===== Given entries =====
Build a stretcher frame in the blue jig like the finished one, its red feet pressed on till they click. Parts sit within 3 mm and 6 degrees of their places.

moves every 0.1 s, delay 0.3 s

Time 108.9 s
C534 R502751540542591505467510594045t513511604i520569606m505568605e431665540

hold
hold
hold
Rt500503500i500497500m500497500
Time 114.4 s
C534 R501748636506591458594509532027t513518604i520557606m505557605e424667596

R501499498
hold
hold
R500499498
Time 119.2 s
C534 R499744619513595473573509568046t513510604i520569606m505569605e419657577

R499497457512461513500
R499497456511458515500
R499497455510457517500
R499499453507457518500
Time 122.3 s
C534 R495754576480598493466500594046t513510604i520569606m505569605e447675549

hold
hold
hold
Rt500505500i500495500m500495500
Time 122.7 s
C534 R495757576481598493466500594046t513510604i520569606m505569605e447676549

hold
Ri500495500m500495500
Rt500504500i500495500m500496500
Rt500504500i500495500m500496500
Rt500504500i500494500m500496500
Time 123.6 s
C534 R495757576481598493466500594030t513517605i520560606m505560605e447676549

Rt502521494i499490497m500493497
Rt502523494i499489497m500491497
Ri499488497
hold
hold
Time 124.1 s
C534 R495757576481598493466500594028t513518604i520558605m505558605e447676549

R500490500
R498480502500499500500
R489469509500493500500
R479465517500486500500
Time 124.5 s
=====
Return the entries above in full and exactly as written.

Build a stretcher frame in the blue jig like the finished one, its red feet pressed on till they click. Parts sit within 3 mm and 6 degrees of their places.

moves every 0.1 s, delay 0.3 s

Time 108.9 s
C534 R502751540542591505467510594045t513511604i520569606m505568605e431665540

hold
hold
hold
Rt500503500i500497500m500497500
Time 114.4 s
C534 R501748636506591458594509532027t513518604i520557606m505557605e424667596

R501499498
hold
hold
R500499498
Time 119.2 s
C534 R499744619513595473573509568046t513510604i520569606m505569605e419657577

R499497457512461513500
R499497456511458515500
R499497455510457517500
R499499453507457518500
Time 122.3 s
C534 R495754576480598493466500594046t513510604i520569606m505569605e447675549

hold
hold
hold
Rt500505500i500495500m500495500
Time 122.7 s
C534 R495757576481598493466500594046t513510604i520569606m505569605e447676549

hold
Ri500495500m500495500
Rt500504500i500495500m500496500
Rt500504500i500495500m500496500
Rt500504500i500494500m500496500
Time 123.6 s
C534 R495757576481598493466500594030t513517605i520560606m505560605e447676549

Rt502521494i499490497m500493497
Rt502523494i499489497m500491497
Ri499488497
hold
hold
Time 124.1 s
C534 R495757576481598493466500594028t513518604i520558605m505558605e447676549

R500490500
R498480502500499500500
R489469509500493500500
R479465517500486500500
Time 124.5 s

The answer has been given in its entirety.